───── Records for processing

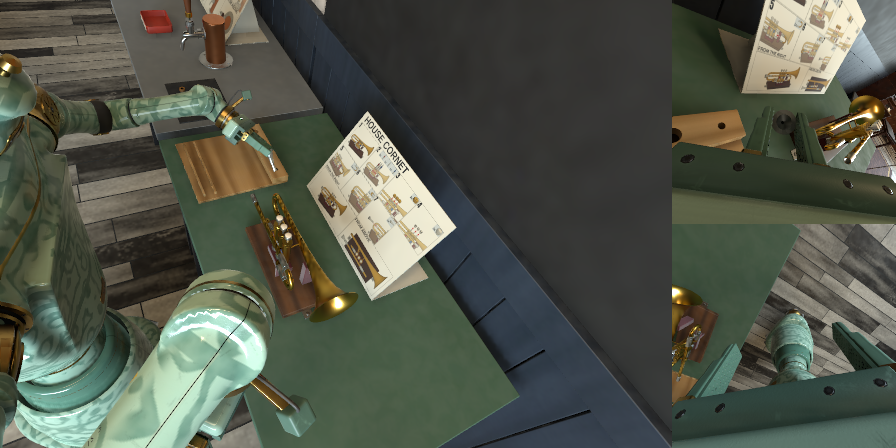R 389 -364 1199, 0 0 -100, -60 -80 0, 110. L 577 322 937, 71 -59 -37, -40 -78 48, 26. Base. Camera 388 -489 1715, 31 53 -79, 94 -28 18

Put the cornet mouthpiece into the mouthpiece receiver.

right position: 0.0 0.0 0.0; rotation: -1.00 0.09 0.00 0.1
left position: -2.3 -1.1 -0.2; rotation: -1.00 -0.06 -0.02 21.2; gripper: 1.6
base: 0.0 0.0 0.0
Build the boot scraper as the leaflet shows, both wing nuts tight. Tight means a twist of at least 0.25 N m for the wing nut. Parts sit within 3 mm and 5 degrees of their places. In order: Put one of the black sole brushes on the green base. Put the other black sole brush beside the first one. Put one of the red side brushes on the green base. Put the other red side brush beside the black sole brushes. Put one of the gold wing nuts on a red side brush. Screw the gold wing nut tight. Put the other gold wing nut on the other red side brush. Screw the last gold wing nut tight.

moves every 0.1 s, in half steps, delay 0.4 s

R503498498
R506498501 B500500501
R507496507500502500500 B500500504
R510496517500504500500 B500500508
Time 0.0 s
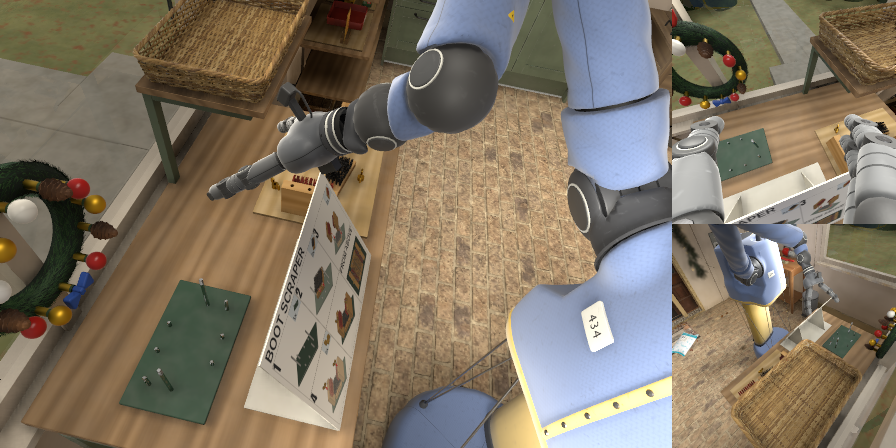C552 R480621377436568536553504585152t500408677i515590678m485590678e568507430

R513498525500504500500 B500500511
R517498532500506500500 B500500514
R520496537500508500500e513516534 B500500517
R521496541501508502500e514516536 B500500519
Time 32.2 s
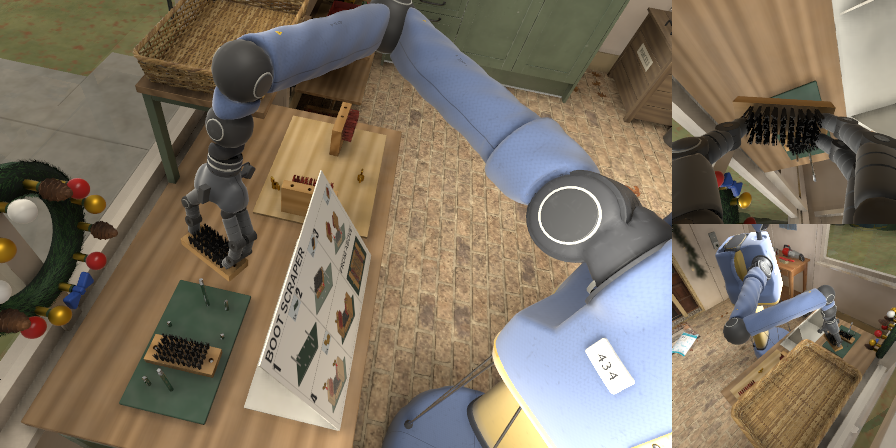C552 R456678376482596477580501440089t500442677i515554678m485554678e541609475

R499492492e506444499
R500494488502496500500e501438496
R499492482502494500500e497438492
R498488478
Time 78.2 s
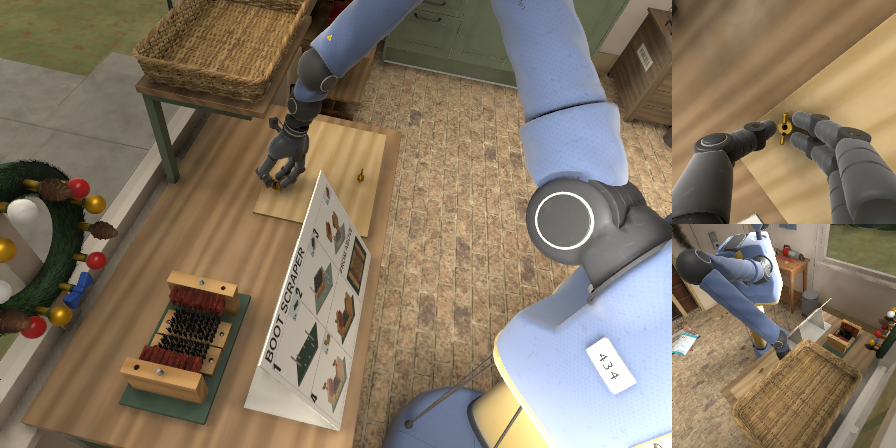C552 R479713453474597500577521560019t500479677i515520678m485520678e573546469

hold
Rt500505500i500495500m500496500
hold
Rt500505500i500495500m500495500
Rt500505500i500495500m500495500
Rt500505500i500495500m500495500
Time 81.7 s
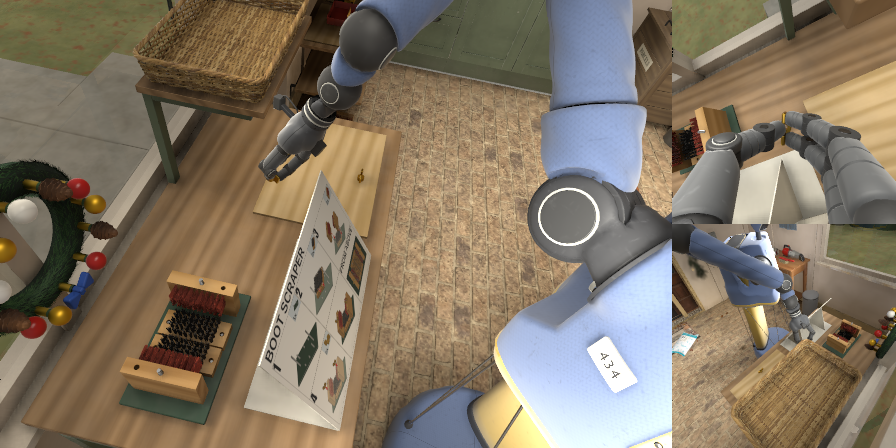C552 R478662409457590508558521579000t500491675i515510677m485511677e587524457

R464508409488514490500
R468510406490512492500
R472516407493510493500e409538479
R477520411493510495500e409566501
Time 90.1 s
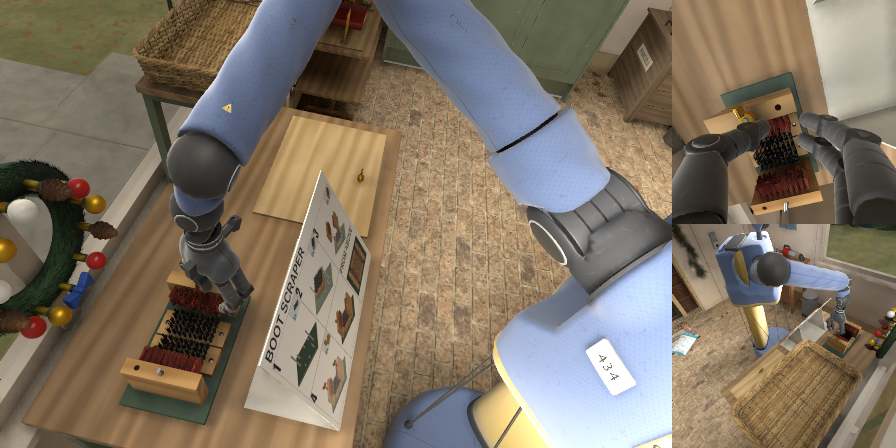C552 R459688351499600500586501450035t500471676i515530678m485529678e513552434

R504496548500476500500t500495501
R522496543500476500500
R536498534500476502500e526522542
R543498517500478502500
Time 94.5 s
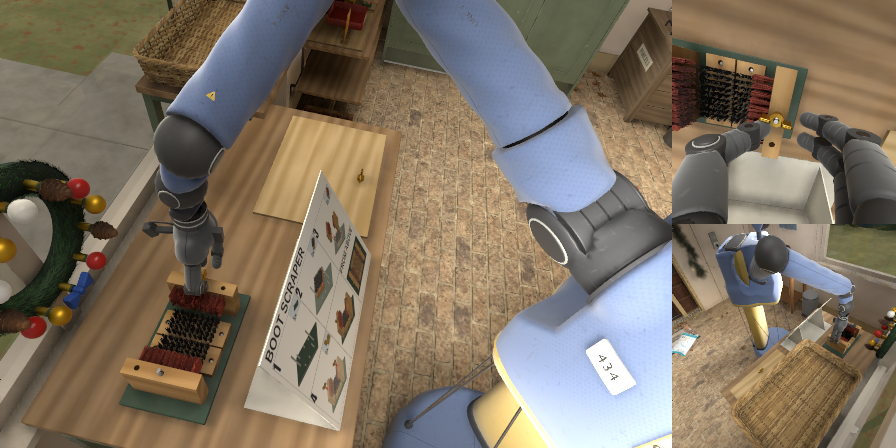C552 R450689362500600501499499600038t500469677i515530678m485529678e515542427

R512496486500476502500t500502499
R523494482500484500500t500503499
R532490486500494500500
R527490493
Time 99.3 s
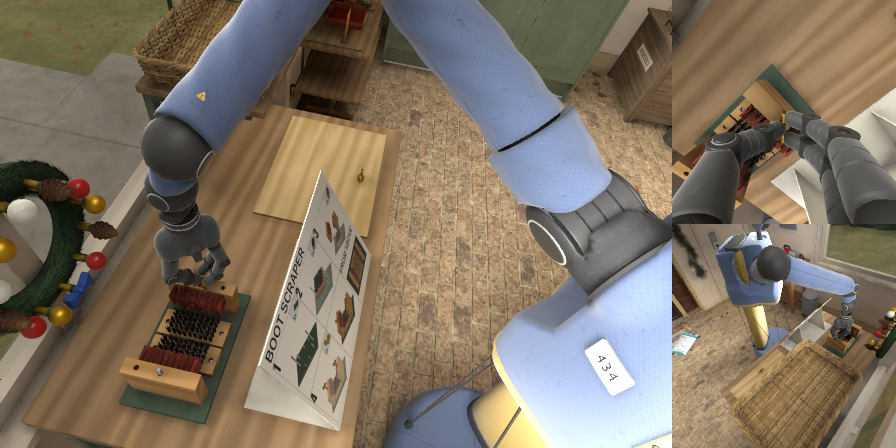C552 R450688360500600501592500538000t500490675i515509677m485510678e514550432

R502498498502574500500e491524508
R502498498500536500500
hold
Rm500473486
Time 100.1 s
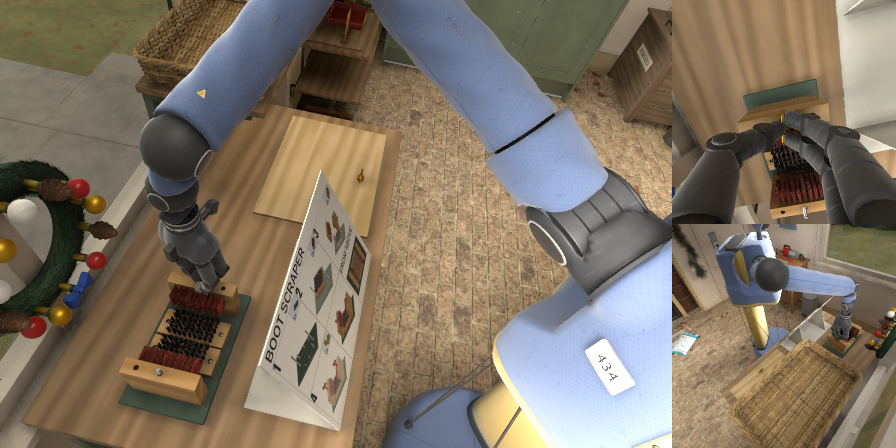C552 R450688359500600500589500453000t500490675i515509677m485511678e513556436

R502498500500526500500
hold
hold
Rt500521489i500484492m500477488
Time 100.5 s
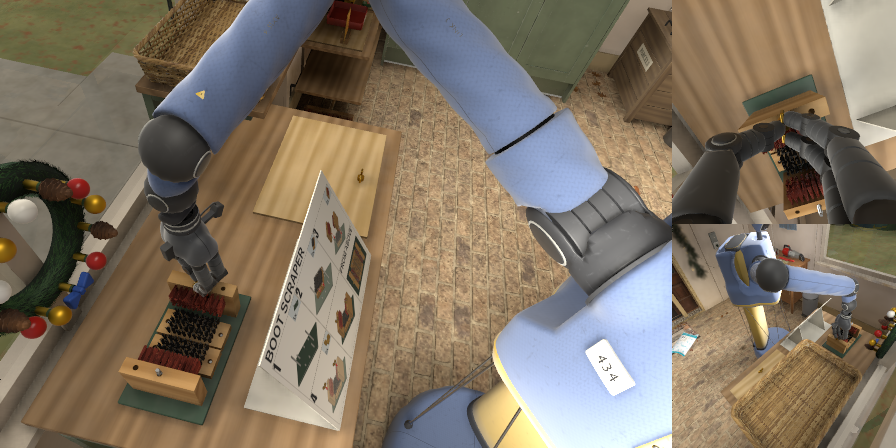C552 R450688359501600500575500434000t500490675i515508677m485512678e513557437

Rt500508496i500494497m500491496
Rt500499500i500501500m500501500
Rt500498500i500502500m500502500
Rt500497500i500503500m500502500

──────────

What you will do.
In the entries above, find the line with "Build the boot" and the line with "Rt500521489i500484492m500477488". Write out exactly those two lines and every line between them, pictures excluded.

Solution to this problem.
Build the boot scraper as the leaflet shows, both wing nuts tight. Tight means a twist of at least 0.25 N m for the wing nut. Parts sit within 3 mm and 5 degrees of their places. In order: Put one of the black sole brushes on the green base. Put the other black sole brush beside the first one. Put one of the red side brushes on the green base. Put the other red side brush beside the black sole brushes. Put one of the gold wing nuts on a red side brush. Screw the gold wing nut tight. Put the other gold wing nut on the other red side brush. Screw the last gold wing nut tight.

moves every 0.1 s, in half steps, delay 0.4 s

R503498498
R506498501 B500500501
R507496507500502500500 B500500504
R510496517500504500500 B500500508
Time 0.0 s
C552 R480621377436568536553504585152t500408677i515590678m485590678e568507430

R513498525500504500500 B500500511
R517498532500506500500 B500500514
R520496537500508500500e513516534 B500500517
R521496541501508502500e514516536 B500500519
Time 32.2 s
C552 R456678376482596477580501440089t500442677i515554678m485554678e541609475

R499492492e506444499
R500494488502496500500e501438496
R499492482502494500500e497438492
R498488478
Time 78.2 s
C552 R479713453474597500577521560019t500479677i515520678m485520678e573546469

hold
Rt500505500i500495500m500496500
hold
Rt500505500i500495500m500495500
Rt500505500i500495500m500495500
Rt500505500i500495500m500495500
Time 81.7 s
C552 R478662409457590508558521579000t500491675i515510677m485511677e587524457

R464508409488514490500
R468510406490512492500
R472516407493510493500e409538479
R477520411493510495500e409566501
Time 90.1 s
C552 R459688351499600500586501450035t500471676i515530678m485529678e513552434

R504496548500476500500t500495501
R522496543500476500500
R536498534500476502500e526522542
R543498517500478502500
Time 94.5 s
C552 R450689362500600501499499600038t500469677i515530678m485529678e515542427

R512496486500476502500t500502499
R523494482500484500500t500503499
R532490486500494500500
R527490493
Time 99.3 s
C552 R450688360500600501592500538000t500490675i515509677m485510678e514550432

R502498498502574500500e491524508
R502498498500536500500
hold
Rm500473486
Time 100.1 s
C552 R450688359500600500589500453000t500490675i515509677m485511678e513556436

R502498500500526500500
hold
hold
Rt500521489i500484492m500477488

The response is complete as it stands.